2002-07-18 In der Nähe von Røros fließt der Glåma aus einem Seensystem heraus, auch wenn es irgendeinen Zufluß dieses Seensystems gibt, der als Oberlauf des Glåma angesehen werden kann. Aber da wir den Unterlauf und die Mündung schon verpaßt hatten, sparten wir uns auch hier die weitere Fahrt an dem Flußlauf bis zu den Quellen und wendeten uns auf der N 31, deren erstes Stück wir schon kennengelernt hatten, nach Osten. Das bedeutet zum ersten Mal eine wirkliche Steigung oder sagen wir lieber eine wirklich notwendige Steigung, denn auch im Flußtal hatten wir regelmäßig erhebliche Anstiege zu bewältigen. Das war aber alles irgendwie kein Problem. Wir hatten eine eine der schönsten und ruhigsten Strecken auf der ganzen Tour, wie so oft im schwedisch-norwegischen Grenzgebiet, außer vielleicht auf der E 6 oder E 18 von Schweden nach Oslo. Ein langes Stück fuhren wir neben einem kleinen Fluß entlang. Bei einer Pausenstelle gab es etliche Waldwege und irgendwo sollte auch ein schöner Wasserfall sein. So gingen wir etwas länger spazieren. Diese Bewegung setzte auch der örtlichen Mückenplage gewisse Grenzen, aber wir schafften es nicht, uns dem Wasserfall wirklich von der richtigen Seite zu nähern. Der Spaziergang war trotzdem schön und wir sind auch nicht in den Mooren versunken oder von den Mücken gefressen worden.
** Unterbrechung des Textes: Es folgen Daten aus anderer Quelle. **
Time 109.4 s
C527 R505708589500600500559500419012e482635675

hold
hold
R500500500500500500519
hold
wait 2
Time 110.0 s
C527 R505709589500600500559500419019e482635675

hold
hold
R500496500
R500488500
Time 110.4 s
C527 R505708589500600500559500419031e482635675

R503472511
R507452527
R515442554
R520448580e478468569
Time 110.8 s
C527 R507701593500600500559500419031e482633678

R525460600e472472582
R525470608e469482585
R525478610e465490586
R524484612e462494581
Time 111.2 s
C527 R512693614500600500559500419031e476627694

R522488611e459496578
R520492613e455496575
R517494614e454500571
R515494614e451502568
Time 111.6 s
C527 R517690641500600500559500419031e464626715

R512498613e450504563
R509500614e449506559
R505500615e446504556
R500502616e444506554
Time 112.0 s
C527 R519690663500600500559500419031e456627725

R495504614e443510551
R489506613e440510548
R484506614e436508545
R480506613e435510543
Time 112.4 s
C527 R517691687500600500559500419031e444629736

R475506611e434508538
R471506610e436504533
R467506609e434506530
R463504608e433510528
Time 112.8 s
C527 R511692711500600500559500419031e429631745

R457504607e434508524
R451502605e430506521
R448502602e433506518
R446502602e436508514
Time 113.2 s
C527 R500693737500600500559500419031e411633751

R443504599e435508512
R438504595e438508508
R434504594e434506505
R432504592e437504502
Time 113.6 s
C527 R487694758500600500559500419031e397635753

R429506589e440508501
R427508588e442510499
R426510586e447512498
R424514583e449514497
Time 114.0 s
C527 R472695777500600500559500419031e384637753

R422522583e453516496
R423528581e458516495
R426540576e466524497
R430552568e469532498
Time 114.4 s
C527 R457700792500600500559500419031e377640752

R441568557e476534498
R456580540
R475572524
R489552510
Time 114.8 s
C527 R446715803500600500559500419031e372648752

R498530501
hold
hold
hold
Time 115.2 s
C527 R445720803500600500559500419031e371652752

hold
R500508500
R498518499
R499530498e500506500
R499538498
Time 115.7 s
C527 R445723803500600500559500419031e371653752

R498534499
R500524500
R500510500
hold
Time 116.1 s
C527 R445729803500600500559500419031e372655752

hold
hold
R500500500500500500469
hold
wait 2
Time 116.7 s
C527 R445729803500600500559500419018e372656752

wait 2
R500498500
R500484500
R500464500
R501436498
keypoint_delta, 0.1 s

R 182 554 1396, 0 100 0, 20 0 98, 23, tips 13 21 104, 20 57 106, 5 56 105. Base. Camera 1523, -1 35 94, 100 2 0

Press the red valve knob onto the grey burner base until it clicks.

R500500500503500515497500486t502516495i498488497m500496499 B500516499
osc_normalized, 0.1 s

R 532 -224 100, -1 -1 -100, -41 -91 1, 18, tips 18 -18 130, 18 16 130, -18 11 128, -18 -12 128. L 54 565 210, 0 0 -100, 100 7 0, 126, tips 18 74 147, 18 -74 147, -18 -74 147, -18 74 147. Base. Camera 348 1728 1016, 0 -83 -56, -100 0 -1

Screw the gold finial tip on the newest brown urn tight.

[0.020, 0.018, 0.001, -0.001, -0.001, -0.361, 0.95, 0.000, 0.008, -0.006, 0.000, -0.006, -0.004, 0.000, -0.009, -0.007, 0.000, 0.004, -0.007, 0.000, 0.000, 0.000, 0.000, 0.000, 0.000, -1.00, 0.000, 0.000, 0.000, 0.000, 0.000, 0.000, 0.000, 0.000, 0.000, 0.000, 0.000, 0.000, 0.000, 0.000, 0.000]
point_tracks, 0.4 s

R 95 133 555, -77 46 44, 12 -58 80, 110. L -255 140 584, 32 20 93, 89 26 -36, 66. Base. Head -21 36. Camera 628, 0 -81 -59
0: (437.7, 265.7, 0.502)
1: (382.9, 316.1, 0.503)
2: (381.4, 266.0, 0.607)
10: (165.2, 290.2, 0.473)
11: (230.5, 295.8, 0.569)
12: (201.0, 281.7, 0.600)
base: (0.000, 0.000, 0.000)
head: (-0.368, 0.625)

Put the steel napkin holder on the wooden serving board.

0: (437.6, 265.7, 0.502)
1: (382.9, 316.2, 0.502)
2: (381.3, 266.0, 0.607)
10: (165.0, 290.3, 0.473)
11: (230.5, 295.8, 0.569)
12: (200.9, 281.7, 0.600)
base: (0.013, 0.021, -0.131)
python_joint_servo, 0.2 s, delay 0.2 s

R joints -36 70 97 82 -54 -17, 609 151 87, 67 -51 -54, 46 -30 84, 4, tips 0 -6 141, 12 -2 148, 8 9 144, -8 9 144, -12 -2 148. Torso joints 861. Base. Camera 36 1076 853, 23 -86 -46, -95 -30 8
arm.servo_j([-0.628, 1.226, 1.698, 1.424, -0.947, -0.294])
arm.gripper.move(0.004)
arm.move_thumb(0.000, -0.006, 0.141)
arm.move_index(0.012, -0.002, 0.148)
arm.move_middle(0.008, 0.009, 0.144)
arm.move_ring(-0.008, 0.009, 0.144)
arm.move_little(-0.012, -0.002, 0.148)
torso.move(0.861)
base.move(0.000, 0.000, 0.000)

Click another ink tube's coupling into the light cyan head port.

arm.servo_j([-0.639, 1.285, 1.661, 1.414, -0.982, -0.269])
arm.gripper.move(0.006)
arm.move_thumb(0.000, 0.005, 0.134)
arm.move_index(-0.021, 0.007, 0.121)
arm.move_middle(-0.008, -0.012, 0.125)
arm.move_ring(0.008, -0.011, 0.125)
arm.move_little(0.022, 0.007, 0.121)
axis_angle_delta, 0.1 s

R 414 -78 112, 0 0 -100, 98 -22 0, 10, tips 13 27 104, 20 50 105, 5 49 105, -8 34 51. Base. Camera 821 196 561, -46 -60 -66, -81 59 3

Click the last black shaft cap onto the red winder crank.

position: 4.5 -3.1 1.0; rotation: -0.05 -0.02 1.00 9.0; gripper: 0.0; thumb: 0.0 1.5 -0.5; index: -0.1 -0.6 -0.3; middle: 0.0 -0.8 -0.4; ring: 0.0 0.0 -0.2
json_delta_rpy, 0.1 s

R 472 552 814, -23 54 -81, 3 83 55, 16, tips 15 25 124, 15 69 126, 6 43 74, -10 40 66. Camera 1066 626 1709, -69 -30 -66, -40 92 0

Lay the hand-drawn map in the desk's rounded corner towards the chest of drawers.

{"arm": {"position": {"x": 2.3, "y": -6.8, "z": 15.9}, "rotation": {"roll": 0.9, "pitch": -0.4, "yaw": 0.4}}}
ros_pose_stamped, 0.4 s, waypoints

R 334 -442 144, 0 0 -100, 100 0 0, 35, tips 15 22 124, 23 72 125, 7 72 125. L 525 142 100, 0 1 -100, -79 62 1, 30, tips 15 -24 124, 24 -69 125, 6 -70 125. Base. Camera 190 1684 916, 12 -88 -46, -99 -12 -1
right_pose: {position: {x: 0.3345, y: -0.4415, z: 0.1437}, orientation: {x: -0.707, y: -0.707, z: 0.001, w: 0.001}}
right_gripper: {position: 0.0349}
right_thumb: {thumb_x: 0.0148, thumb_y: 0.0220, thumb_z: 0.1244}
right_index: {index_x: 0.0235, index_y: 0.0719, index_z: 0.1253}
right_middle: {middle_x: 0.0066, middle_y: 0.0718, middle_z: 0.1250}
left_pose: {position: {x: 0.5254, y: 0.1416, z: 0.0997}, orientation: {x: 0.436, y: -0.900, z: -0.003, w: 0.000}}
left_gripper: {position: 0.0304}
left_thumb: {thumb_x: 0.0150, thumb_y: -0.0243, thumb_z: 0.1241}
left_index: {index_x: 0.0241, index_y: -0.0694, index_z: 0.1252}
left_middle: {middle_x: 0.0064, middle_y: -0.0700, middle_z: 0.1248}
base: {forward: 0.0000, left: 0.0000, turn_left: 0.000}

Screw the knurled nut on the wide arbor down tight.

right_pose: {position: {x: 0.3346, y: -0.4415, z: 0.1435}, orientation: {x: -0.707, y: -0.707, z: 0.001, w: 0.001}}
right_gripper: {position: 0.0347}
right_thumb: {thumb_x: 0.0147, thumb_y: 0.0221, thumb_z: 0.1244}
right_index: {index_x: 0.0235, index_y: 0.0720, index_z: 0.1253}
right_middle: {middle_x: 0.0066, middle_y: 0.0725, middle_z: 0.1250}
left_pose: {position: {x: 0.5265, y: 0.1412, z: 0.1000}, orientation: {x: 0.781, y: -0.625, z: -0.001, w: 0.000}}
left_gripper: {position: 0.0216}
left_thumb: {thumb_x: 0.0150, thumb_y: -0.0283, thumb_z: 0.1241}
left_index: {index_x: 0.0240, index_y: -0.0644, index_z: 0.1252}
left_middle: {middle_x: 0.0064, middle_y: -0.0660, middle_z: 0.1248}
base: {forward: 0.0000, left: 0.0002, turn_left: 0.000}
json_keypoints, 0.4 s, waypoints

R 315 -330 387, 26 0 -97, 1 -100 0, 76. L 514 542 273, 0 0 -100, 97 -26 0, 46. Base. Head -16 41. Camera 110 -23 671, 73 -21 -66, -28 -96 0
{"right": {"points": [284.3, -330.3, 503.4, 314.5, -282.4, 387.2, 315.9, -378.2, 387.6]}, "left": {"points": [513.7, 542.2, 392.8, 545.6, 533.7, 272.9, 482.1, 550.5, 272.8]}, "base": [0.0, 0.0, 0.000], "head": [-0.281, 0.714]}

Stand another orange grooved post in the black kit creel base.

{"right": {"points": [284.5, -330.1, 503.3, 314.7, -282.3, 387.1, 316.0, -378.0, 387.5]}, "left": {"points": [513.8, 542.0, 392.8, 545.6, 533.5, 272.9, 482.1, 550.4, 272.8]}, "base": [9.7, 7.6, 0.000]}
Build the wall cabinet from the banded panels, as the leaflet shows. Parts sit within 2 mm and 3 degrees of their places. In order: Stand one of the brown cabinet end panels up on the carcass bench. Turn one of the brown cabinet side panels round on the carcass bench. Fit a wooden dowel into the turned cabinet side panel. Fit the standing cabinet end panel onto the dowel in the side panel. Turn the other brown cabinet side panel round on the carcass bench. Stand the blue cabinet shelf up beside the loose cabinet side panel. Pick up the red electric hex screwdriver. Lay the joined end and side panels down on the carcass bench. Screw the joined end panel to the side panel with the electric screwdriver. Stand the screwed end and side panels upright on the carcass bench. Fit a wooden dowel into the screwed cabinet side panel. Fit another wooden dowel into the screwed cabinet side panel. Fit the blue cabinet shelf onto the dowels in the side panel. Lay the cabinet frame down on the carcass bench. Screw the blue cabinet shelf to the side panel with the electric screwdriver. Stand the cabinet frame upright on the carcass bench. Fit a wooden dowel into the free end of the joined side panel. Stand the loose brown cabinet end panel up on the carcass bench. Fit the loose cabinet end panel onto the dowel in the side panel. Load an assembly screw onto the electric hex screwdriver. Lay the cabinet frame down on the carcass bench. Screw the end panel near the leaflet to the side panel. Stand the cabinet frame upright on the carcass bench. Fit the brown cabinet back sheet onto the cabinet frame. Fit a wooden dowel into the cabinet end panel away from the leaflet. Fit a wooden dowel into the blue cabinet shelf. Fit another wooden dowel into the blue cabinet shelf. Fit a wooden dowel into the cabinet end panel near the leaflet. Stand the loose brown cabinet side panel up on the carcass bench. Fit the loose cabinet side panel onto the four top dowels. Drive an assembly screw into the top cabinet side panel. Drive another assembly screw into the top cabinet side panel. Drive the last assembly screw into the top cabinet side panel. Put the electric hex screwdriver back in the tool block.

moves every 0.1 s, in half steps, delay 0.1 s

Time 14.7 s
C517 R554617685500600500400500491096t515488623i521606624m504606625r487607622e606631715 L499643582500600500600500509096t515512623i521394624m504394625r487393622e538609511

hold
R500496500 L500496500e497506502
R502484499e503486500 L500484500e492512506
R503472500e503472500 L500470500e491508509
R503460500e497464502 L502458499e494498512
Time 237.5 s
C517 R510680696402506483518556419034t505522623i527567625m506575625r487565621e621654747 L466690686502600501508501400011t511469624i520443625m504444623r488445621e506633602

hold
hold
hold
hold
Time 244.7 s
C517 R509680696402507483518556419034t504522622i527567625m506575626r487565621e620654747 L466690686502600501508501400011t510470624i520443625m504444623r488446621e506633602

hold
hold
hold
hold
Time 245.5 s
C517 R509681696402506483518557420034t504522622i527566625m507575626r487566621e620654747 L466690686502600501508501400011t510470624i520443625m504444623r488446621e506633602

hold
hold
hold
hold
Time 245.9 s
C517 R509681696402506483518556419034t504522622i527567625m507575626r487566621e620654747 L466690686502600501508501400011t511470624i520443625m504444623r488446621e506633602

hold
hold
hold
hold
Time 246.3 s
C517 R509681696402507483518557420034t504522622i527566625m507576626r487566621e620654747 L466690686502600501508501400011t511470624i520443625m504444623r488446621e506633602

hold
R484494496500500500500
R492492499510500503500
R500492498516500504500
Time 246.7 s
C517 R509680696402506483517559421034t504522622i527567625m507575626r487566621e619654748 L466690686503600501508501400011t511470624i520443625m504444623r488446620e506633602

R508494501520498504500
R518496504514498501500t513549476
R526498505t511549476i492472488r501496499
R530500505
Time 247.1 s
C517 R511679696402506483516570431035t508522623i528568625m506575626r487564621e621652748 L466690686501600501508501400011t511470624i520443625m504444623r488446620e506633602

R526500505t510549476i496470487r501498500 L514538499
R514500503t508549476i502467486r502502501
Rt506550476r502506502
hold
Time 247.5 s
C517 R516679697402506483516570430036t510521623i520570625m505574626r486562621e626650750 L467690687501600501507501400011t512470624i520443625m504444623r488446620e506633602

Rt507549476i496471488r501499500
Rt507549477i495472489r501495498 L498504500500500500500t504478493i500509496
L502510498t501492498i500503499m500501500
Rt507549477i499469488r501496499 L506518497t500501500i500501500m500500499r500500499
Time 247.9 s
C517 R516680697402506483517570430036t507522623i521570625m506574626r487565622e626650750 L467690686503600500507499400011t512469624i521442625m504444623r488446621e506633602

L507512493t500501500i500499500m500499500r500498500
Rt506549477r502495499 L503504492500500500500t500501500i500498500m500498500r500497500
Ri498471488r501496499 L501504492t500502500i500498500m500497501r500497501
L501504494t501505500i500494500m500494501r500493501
Der höchste Punkt war ungefähr an der Grenze zu finden. Angeblich sollte das sogar oberhalb der Baumgrenze sein, aber der Eingang zur Olavsgruva blieb wohl der einzige Punkt auf unser Tour, für den so etwas zutraf. Eigentlich war die Grenze nur durch ein paar Schilder gekennzeichnet, aber ohne Zöllner, Paßkontrolle oder so etwas. Aber irgendwie merkt man doch schnell, daß man in einem anderen Land ist, weil auf der Schwedischen Seite des Gebirges die Landschaft etwas anders aussieht. Vor allem sind die Täler breiter und es ist insgesamt etwas flacher, wenn auch die steilen Berge als Begleiter der Straße noch sichtbar bleiben. Mit der kleinen Nationalstraße mit ihren sanften Bögen zwischen den Büschen und Bäumchen und Gewässern sah die Gegend fast aus wie in einem Park. Bald kamen wir an einen See und es ließ sich erkennen, daß wir am Abend in Fjällnäs einen Zeltplatz finden würden, der auch tatsächlich am nächsten See lag.

2002-07-19 Von hier ab sollte es noch einmal über den Berg zu einem anderen Flußtal gehen, aber das erwies sich als marginal. Natürlich war hier ein riesiges Skigebiet und es gab immer wieder Parkstreifen am Straßenrand und Skiorte, wie man sie wohl auch in den Alpen kennt. Für uns war das ein Glücksfall, denn die Infrastruktur war auf den riesigen Andrang im Winter ausgelegt. Um diese Jahreszeit waren die Straßen doch ziemlich leer. Wir kamen an schönen Seen, Bergen, Flüssen und vor allem Wäldern vorbei. Zum Teil kamen wir über höher gelegene Streckenabschnitte, aber wir folgten doch hauptsächlich der Ljusnan in Richtung Sveg, also stromabwärts. Abends fanden wir eine Stelle im Wald recht weit weg von der Nationalstraße. Ein Zeltplatz tauchte zwar auch neben der Straße auf, aber der war doch gerade stillgelegt worden.

2002-07-20 Zum Glück fanden wir am nächsten Tag eine schöne Badestelle, was gerade sehr angenehm ist, wenn man für ein paar Nächte im Wald zeltet. Auch ein bißchen Kaffee und warmes Essen konnten wir unterwegs bei einem Freilichtmuseum bekommen. Am Abend fanden wir wieder eine Stelle im Wald, wo diesmal die Gegend besonders einsam zu sein schien. Ein ganzes Stück von der Straße entfernt war der Wald mit niedrigen Bäumen bestanden und dazwischen wuchs ganz helles, fast weißliches Moos. Aber auch im Wald ist inzwischen wohl viel los und es kam sogar eine Spaziergängerin mit Hund vorbei.